The “Second and Real Phase of Massacre” that saw the organized destruction of the Pontic Greeks started in earnest with the arrival of Mustafa Kemal Ataturk in Samsun on May 19, 1919. He met with the well-known mass murderers of the Armenians of the Black Sea region, such as Topal (Lame) Osman and Ipsiz Recep, and secured their cooperation in starting a terror campaign to get rid of the Pontic Greeks from northern Turkey. These two murderers, originally smugglers of illegal goods, had gained notoriety in 1915 when they rounded up Armenian men, women, and children in large boats, took them out to sea, and dumped them overboard to drown, then boasted that the “smelt season will be bountiful this year with lots of food for them.” As the Pontic Greek men had taken to the mountains, these two murderers went after the Greek women and children who had remained in the villages. Various methods of mass murder were implemented. It was common to take the entire population of villages to caves nearby, seal the entrance of the cave, and burn them alive, or use gas to suffocate them inside. Any male Greeks caught were thrown, alive, into the coal furnaces of steamships through the funnels. Churches became incinerators to burn alive as many Greeks as could be stuffed into the building. The extent of the tortures and massacres the Greeks endured even disturbed the local Muslim population, who petitioned the Ankara government to remove these murderers from the region. Eventually Ataturk brought them to Ankara, where Osman became his personal bodyguard. Yet, when Osman shot a member of parliament for criticizing Ataturk, and then threatened Ataturk himself, he was executed.

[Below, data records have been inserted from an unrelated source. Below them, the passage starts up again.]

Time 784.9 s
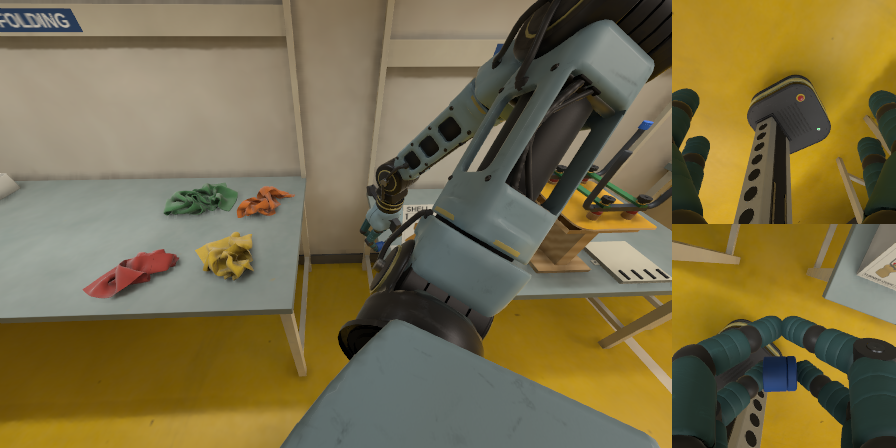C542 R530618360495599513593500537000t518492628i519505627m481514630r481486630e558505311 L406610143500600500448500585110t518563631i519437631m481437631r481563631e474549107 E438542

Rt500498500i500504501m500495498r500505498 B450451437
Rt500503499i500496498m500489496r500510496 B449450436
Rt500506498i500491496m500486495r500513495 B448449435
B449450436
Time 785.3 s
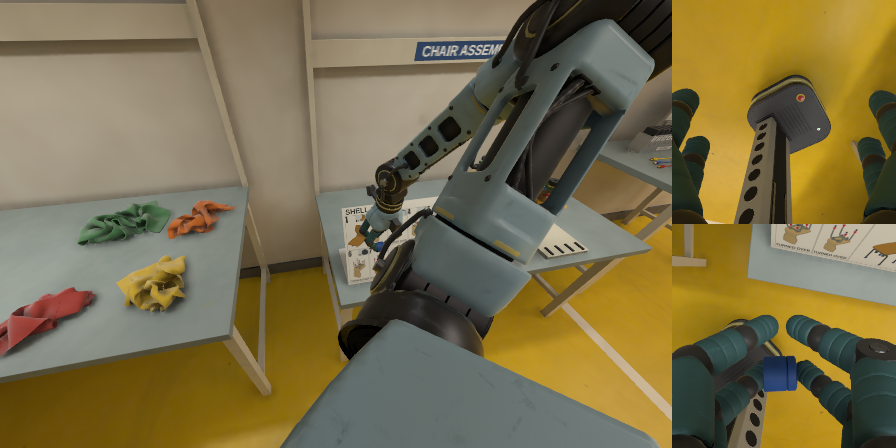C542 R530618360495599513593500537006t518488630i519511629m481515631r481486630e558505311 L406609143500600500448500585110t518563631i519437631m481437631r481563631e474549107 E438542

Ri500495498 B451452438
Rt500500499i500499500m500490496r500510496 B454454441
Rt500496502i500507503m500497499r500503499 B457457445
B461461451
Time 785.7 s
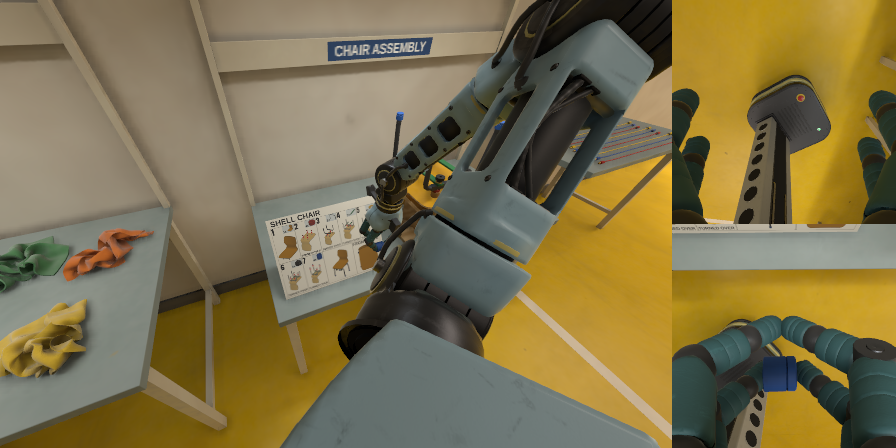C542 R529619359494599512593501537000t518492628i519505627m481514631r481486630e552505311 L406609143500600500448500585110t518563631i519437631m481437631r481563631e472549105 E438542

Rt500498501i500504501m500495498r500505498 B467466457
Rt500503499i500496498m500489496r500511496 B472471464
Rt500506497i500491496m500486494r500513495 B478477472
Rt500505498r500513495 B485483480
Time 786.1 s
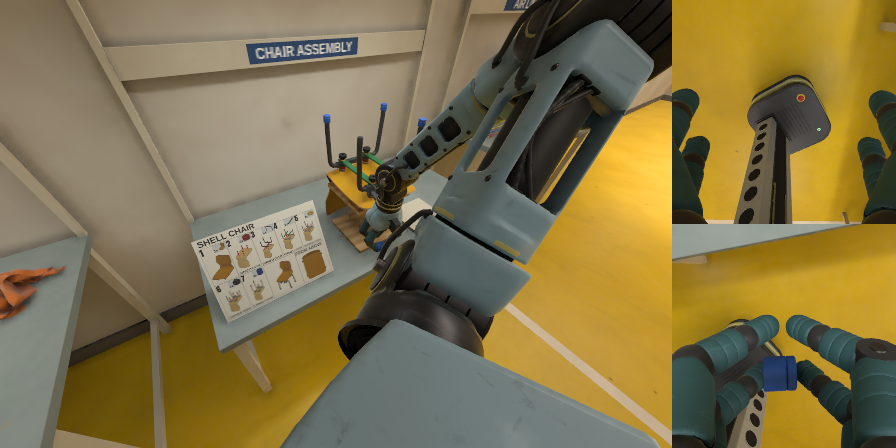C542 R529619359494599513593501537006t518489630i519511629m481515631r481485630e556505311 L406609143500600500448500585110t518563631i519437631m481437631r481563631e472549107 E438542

There were also the so-called “Liberation Courts” (Istiklal Mahkemeleri) set up in cities across the Black Sea region to try Greek rebels. These courts passed arbitrary decisions that almost invariably resulted in death sentences, with no defense or appeals allowed, and hangings carried out immediately. Among the victims of these courts were hundreds of Greek teachers in the American and Greek schools of the region, prominent community leaders, clergymen, and, tragically, entire members of the Merzifon Greek high school football team, only because the team was named Pontus Club, which was deemed sufficient reason to label them a rebel terrorist organization. Ataturk then appointed Nurettin Pasha as commander of the Central Army to mop up any resisting Greeks from the entire Black Sea region. This man, also known for his sadistic tendencies, destroyed thousands of defenseless Greek villages. Among his “accomplishments” was the arrest of a Turkish opposition journalist who had criticized Ataturk; Nurettin Pasha then had his soldiers tear the journalist alive limb by limb. He was also at the head of the army units that entered Izmir (Smyrna) in 1922, where he arranged for the lynching of the Greek head of the clergy in the same manner, and then began the Great Fire that destroyed the entire city.

Between May 19, 1919, and the end of 1922, the Pontic Greek population was decimated by 353,000 in the following cities:

Amasya, Giresun, Samsun: 134,078

Tokat: 64,582

Trabzon: 38,434

Niksar: 27,216

Sebinkarahisar: 21,448

Macka: 17,479

There was also a violent campaign to Islamize the Greeks; quite a number of them converted to Islam under threats and torture, followed by Turkification. With the 1924 Lausanne Treaty, the few remaining Pontic Greeks were included in the 1,250,000 Anatolian Greeks “exchanged” for Muslims in Greece, thereby completely emptying the Black Sea region from its historic Greek civilization. All the names of the Greek villages and towns were changed into new Turkish names. Turkish language was forced upon all the converted Greeks, Hamshen Armenians, Laz, and Georgian minorities.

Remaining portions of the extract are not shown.